Il verbo èdere, e i correlati termini editio, editor, hanno acquisito in progresso di tempo grande diffusione fino ai giorni nostri, grazie all’ampio profilo semantico, esteso dall’atto creativo di un’opera scritta fino all’emendazione ed edizione del testo; tuttavia, nelle fonti latine, la pubblicazione di un libro veniva anche contrassegnata da altri verbi molto significativi, quali publicare, divulgare, foras dare.
La libreria editrice aveva un assetto aziendale ed una struttura organizzativa più complessi rispetto alla semplice libreria destinata alla sola vendita dei libri, sia in ordine al personale impiegato, più ampio e di più alta specializzazione, sia in ordine alle attrezzature (instrumenta): infatti, essa necessitava della forza-lavoro di copisti (amanuenses), lettori e correttori di testi (anagnostae), rilegatori (glutinatores), nonché di una cospicua dotazione di materiale scrittorio, molto variegato (fogli di carta, tavolette cerate, codici membranacei, calami, etc.), oltre a tavoli per scrivere (mensae) ed arredi per esposizione/archivio, quali scaffali (nidi), armadi/credenze (armaria), casse (scrinia).

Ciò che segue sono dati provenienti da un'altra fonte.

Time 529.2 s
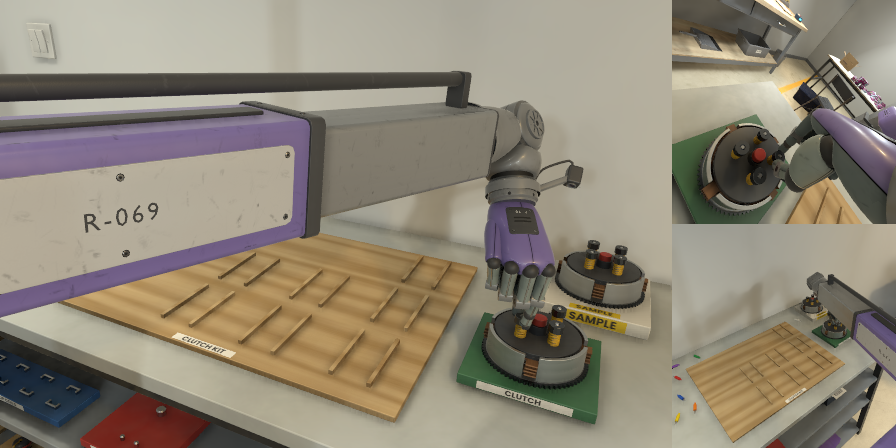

La sede delle librerie editrici era costituita normalmente da uno o più locali al piano terra (taberna), aperti verso la strada ed utilizzati per l’esposizione e la vendita dei testi; inoltre, vi erano altri locali, situati nel retro-bottega o nel piano sovrastante, impiegati per il complesso iter editoriale di allestimento delle copie dei libri destinati alla vendita.
In epoca imperiale, le tabernae librariae erano diffuse soprattutto in alcune zone di Roma, quali erano il quartiere dell’Argileto, esteso dalla Suburra al Foro, o il Vico Sandalario, ubicato nelle vicinanze del Colosseo, aree nelle quali risultava concentrato il maggior numero di esercenti il commercio librario.
Tra le librerie editrici operative nell’Urbe nel periodo compreso tra la tarda Res Publica e il Principato (I sec. a.C. - I sec. d.C.), che risultano essere quelle meglio documentate dalle fonti, ricordiamo in particolare: la taberna libraria di Attico (Tito Pomponio, 110-31 a.C.), della quale ci informa ampiamente il copioso Epistolario di Cicerone (Marco Tullio, 106-43 a.C.); la taberna dei fratelli Sosii, editori di Orazio (Quinto Flacco, 65-8 a.C.); la taberna di Trifone, editore di Marziale (Marco Valerio, 40 d.C.-104 d.C.) e di Quintiliano (Marco Fabio, 35 d.C.-96 d.C.).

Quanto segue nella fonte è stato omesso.